Stefan Krempl   03.03.2004 

Eine amerikanische Wirtschaftsdenkfabrik zieht die Notbremse im 
DRM-gestützten System des geistigen Eigentums 

Die gegenwärtig von der Musik- und Filmindustrie praktizierten und 
geforderten technischen und politischen Ansätze zur Einschränkung der 
Kopiermöglichkeiten digitaler Dateien sind durch und durch fehlerhaft. 
Die Systeme fürs digitale Rechte- beziehungsweise 
Restriktionsmanagement (DRM), auf deren universellen Einsatz die 
Bemühungen der Labels und der Studios allenthalben abzielen, gefährden 
die gesamtgesellschaftliche Innovation und das Wissensreservoir der 
Menschheit, unterwandern den Wettbewerb, verteuern Inhalte, vergraulen 
Verbraucher und bürden die Kosten für scheiternde Business- und 
Marketingmodelle der Hightech-Industrie auf. Das ist der Tenor eines 
Reports des  Committee for Economic Development [1], einem liberalen 
Think Tank an der Schnittstelle zwischen Wirtschaft und Politik in 
Washington. 

Das Ächzen und Stöhnen im System des geistigen Eigentums ist bereits 
seit längerem zu vernehmen (  Ächzen und Stöhnen im System des 
"geistigen Eigentums" [2]). Bisher kam die Kritik an den Auswüchsen des 
Copyright-Regimes vor allem aus linken Polit-Zirkeln, aus dem 
Open-Source-Lager oder aus der Wissenschaft. Mit dem Digital 
Connections Council des Committee for Economic Development (CED) greift 
nun erstmals eine liberale Denkfabrik der US-Wirtschaft in die 
Grabenkämpfe um das Klonen digitaler Inhalte mithilfe von Computer, 
Internet und Tauschbörsen ein. Und dies vehement: Liest man den 
100-seitigen Bericht  Promoting innovation in the on-line world: the 
problem of digital intellectual property [3] aufmerksam durch, kann man 
sich nicht des Eindrucks erwehren, dass es sich dabei um eine 
substanzielle Abrechnung mit den Verschluss- und Verfolgungsstrategien 
der Content-Industrien und der von ihnen gekauften Politiker handelt. 

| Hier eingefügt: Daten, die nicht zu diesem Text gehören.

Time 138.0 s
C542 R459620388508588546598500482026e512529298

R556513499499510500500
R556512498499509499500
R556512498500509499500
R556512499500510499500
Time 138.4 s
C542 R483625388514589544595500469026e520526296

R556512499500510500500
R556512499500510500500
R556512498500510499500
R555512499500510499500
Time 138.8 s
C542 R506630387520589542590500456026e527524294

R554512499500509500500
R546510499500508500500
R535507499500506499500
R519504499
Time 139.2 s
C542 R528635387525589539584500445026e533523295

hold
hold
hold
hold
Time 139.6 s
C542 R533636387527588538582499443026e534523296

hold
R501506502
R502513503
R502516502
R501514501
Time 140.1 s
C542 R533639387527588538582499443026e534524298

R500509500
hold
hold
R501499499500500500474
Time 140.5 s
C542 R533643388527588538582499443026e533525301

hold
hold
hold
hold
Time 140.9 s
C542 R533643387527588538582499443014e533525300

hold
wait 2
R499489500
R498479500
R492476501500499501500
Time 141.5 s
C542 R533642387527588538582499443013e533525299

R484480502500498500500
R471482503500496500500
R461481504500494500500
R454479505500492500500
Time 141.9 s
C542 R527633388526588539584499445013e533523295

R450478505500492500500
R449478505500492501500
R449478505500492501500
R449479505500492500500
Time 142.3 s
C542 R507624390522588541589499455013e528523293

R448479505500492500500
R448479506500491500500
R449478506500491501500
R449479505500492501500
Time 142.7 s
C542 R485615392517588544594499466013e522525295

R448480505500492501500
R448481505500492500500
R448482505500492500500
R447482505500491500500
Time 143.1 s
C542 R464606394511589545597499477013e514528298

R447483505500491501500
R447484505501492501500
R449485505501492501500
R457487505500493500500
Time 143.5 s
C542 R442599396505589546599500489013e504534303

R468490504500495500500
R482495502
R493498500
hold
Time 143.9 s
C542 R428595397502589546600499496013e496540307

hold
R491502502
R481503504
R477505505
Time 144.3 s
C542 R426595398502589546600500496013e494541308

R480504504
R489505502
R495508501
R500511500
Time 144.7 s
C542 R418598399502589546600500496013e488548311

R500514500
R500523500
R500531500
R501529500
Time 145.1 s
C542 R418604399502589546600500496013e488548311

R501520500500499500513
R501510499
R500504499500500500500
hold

Die Autoren des Reports, der unter der Leitung der CED-Analysten Elliot 
Maxwell und Susan Crawford sowie des IBM-Forschungsleiters  Paul 
Horn [4] entstand, zeigen den Datenherren deutlich die orangerote 
Karte. Der Versuch der Rechteindustrie, das Rad der Zeit unter großem 
Gejammer über sinkende Margen zurückzudrehen und den Geist der sich im 
Handumdrehen selbst vermehrenden Bits und Bytes wieder in die Flasche 
einzusperren (  Ende des Internet? [5]), zerstört ihrer Ansicht nach 
die langfristigen Wachstumschancen der Wirtschaft. 

Moratorium bei der Copyright-Gesetzgebung gefordert 

Die Politik fordern sie daher mit Nachdruck auf, zwei Jahre lang von 
weiteren Verschärfungen des Urheberrechts sowie der Sanktionierung 
technischer Kopierschutzmaßnahmen Abstand zu nehmen. Das Moratorium 
sollte ihnen zufolge genutzt werden, um eine offene Debatte über die 
aus dem Lot geratene Balance zwischen Verwerter- und Nutzerrechten zu 
führen. Ziel ist es letztlich, Korrekturmaßnahmen einzuleiten. 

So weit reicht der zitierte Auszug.